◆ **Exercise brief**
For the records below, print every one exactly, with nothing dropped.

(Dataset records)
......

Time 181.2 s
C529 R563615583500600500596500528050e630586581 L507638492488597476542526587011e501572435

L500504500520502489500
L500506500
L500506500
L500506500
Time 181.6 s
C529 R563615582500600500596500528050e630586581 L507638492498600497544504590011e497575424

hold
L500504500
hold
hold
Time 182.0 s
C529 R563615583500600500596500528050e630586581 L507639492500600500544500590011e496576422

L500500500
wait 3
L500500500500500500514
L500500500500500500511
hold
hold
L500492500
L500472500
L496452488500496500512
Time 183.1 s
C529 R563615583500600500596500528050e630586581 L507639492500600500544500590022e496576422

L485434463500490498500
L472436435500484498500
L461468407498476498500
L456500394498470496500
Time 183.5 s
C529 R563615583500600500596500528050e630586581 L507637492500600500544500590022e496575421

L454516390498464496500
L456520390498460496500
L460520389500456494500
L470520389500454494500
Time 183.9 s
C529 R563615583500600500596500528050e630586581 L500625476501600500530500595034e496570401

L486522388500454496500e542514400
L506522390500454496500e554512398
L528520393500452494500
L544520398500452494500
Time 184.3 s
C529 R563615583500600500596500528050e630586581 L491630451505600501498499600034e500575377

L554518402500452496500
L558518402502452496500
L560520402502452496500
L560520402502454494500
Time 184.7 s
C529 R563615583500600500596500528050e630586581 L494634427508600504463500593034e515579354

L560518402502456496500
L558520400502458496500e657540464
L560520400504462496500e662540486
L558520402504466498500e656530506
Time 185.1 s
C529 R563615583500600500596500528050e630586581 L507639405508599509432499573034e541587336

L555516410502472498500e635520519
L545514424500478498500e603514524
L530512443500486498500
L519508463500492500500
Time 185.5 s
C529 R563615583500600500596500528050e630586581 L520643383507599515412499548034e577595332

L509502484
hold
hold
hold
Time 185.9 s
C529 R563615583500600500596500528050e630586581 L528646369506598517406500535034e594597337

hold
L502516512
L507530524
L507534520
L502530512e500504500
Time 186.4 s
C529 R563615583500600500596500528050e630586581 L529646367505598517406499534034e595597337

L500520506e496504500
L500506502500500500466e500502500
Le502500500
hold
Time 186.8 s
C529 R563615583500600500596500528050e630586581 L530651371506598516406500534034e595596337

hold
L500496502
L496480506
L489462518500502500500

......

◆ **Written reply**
Time 181.2 s
C529 R563615583500600500596500528050e630586581 L507638492488597476542526587011e501572435

L500504500520502489500
L500506500
L500506500
L500506500
Time 181.6 s
C529 R563615582500600500596500528050e630586581 L507638492498600497544504590011e497575424

hold
L500504500
hold
hold
Time 182.0 s
C529 R563615583500600500596500528050e630586581 L507639492500600500544500590011e496576422

L500500500
wait 3
L500500500500500500514
L500500500500500500511
hold
hold
L500492500
L500472500
L496452488500496500512
Time 183.1 s
C529 R563615583500600500596500528050e630586581 L507639492500600500544500590022e496576422

L485434463500490498500
L472436435500484498500
L461468407498476498500
L456500394498470496500
Time 183.5 s
C529 R563615583500600500596500528050e630586581 L507637492500600500544500590022e496575421

L454516390498464496500
L456520390498460496500
L460520389500456494500
L470520389500454494500
Time 183.9 s
C529 R563615583500600500596500528050e630586581 L500625476501600500530500595034e496570401

L486522388500454496500e542514400
L506522390500454496500e554512398
L528520393500452494500
L544520398500452494500
Time 184.3 s
C529 R563615583500600500596500528050e630586581 L491630451505600501498499600034e500575377

L554518402500452496500
L558518402502452496500
L560520402502452496500
L560520402502454494500
Time 184.7 s
C529 R563615583500600500596500528050e630586581 L494634427508600504463500593034e515579354

L560518402502456496500
L558520400502458496500e657540464
L560520400504462496500e662540486
L558520402504466498500e656530506
Time 185.1 s
C529 R563615583500600500596500528050e630586581 L507639405508599509432499573034e541587336

L555516410502472498500e635520519
L545514424500478498500e603514524
L530512443500486498500
L519508463500492500500
Time 185.5 s
C529 R563615583500600500596500528050e630586581 L520643383507599515412499548034e577595332

L509502484
hold
hold
hold
Time 185.9 s
C529 R563615583500600500596500528050e630586581 L528646369506598517406500535034e594597337

hold
L502516512
L507530524
L507534520
L502530512e500504500
Time 186.4 s
C529 R563615583500600500596500528050e630586581 L529646367505598517406499534034e595597337

L500520506e496504500
L500506502500500500466e500502500
Le502500500
hold
Time 186.8 s
C529 R563615583500600500596500528050e630586581 L530651371506598516406500534034e595596337

hold
L500496502
L496480506
L489462518500502500500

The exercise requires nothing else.